Figure 2.

Dynamics of PLB and DWORF binding to SERCA during elevations in intracellular Ca²⁺.A, a simplified Post-Albers scheme of the SERCA enzymatic cycle, highlighting states that predominate at low (blue) and high (red) intracellular [Ca²⁺]. B, FRET-based binding curves displaying a shifted dissociation constant (K_D) of PLB–SERCA binding between the ATP-bound (blue) and TG-bound (black) states of SERCA. C and D, apparent K_Ds of PLB or DWORF binding to different SERCA enzymatic states of the catalytic cycle as in panel (A) with lines representing mean ± SEM (n = 6).

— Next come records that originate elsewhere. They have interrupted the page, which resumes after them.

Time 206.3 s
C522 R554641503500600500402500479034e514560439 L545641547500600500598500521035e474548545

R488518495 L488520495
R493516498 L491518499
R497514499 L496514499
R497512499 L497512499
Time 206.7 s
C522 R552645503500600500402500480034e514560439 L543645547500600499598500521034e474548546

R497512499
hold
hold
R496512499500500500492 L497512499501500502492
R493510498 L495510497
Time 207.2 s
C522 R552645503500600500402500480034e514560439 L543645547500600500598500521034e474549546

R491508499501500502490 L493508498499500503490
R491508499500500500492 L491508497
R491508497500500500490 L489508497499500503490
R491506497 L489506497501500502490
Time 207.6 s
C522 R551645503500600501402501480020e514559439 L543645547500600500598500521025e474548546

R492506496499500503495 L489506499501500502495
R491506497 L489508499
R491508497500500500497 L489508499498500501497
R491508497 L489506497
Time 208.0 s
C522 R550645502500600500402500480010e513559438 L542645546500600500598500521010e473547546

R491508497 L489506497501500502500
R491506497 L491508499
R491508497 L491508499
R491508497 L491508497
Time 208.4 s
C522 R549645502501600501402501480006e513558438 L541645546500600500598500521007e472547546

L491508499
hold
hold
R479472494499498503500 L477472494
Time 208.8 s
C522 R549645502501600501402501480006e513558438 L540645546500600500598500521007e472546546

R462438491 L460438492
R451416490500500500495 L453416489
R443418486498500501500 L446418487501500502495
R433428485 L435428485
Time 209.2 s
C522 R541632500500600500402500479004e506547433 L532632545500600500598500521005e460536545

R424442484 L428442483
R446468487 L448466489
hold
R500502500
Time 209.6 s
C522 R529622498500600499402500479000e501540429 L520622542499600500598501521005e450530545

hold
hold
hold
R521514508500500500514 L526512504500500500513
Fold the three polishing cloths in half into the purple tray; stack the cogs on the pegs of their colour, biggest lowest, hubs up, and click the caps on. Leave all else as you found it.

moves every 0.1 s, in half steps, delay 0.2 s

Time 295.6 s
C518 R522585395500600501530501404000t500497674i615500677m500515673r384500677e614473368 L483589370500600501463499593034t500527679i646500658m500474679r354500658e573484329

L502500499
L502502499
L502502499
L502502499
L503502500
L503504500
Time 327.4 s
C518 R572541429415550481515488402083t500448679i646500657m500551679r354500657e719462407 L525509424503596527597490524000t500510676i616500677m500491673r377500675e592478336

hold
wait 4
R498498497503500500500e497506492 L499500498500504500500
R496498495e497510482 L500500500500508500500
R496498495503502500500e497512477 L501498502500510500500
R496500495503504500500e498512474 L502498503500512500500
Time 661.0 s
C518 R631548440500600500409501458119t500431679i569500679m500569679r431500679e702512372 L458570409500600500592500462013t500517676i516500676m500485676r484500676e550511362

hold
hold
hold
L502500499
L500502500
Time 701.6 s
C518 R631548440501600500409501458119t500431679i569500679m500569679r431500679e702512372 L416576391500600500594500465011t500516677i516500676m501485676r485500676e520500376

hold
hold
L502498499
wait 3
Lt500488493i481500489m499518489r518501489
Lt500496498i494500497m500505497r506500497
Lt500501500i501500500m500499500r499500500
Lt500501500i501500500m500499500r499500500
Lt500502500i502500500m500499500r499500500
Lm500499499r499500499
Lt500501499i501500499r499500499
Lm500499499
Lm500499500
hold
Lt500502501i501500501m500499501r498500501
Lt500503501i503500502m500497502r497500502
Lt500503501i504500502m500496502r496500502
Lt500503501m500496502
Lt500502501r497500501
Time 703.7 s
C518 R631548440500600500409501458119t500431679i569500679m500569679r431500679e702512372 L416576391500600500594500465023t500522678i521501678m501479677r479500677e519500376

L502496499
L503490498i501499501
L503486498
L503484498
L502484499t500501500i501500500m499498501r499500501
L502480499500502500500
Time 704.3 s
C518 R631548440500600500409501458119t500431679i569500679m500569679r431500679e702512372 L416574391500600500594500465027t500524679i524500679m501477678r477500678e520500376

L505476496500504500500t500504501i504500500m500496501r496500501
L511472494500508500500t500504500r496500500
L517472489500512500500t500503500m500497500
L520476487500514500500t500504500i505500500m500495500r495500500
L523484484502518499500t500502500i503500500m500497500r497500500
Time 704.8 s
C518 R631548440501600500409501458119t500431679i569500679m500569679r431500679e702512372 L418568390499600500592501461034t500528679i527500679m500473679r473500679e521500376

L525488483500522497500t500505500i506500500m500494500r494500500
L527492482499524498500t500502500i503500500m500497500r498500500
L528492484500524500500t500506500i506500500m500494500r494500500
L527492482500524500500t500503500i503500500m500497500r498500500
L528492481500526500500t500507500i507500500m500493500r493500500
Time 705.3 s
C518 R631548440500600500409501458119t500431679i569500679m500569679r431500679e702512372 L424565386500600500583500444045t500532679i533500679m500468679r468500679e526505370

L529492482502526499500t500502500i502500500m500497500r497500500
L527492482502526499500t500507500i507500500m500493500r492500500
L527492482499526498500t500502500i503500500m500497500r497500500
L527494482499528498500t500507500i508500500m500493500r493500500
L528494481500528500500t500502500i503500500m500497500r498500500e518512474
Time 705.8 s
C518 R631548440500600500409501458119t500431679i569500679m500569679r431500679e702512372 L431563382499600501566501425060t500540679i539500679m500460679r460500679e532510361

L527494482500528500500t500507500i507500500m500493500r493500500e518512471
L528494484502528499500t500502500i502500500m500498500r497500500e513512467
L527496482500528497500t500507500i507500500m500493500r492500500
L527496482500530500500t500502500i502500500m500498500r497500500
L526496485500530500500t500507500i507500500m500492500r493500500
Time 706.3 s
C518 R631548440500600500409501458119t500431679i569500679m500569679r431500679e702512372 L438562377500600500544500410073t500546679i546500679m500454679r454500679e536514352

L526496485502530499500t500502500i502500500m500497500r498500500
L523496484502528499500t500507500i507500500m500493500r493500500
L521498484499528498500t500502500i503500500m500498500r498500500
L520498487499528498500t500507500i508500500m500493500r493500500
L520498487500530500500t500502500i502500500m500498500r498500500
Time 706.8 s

Ligands used to stabilize each state are shown in parentheses. Differences in micropeptide K_Ds between SERCA states were analyzed by one-way ANOVA with Tukey’s post hoc (∗p < 0.05). E, apparent K_Ds of PLB and DWORF for SERCA in ATP-containing solutions with low (blue) and high (red) concentrations of intracellular Ca²⁺ with lines representing mean ± SEM (n = 5). Differences in K_D evaluated by Student’s t test. F, confocal microscopy quantification of intracellular Ca²⁺ measured by X-rhod-1 fluorescence (gray raw data, with black smoothed trendline) with simultaneous measurement of changes in PLB–SERCA FRET (YFP/Cer ratio) (gray raw data, with blue smoothed trendline). G, quantification of ER luminal Ca²⁺ measured by R-CEPIA1er fluorescence with simultaneous measurement of PLB–SERCA FRET (YFP/Cer ratio). H, quantification of intracellular Ca²⁺ measured by X-rhod-1 fluorescence with simultaneous measurement of DWORF–SERCA FRET (YFP/Cer ratio) I, quantification of ER luminal Ca²⁺ measured by R-CEPIA1er fluorescence with simultaneous measurement of DWORF–SERCA FRET (YFP/Cer ratio). DWORF, dwarf ORF; ER, endoplasmic reticulum; PLB, phospholamban; SERCA, sarco/endoplasmic reticulum Ca²⁺-ATPase.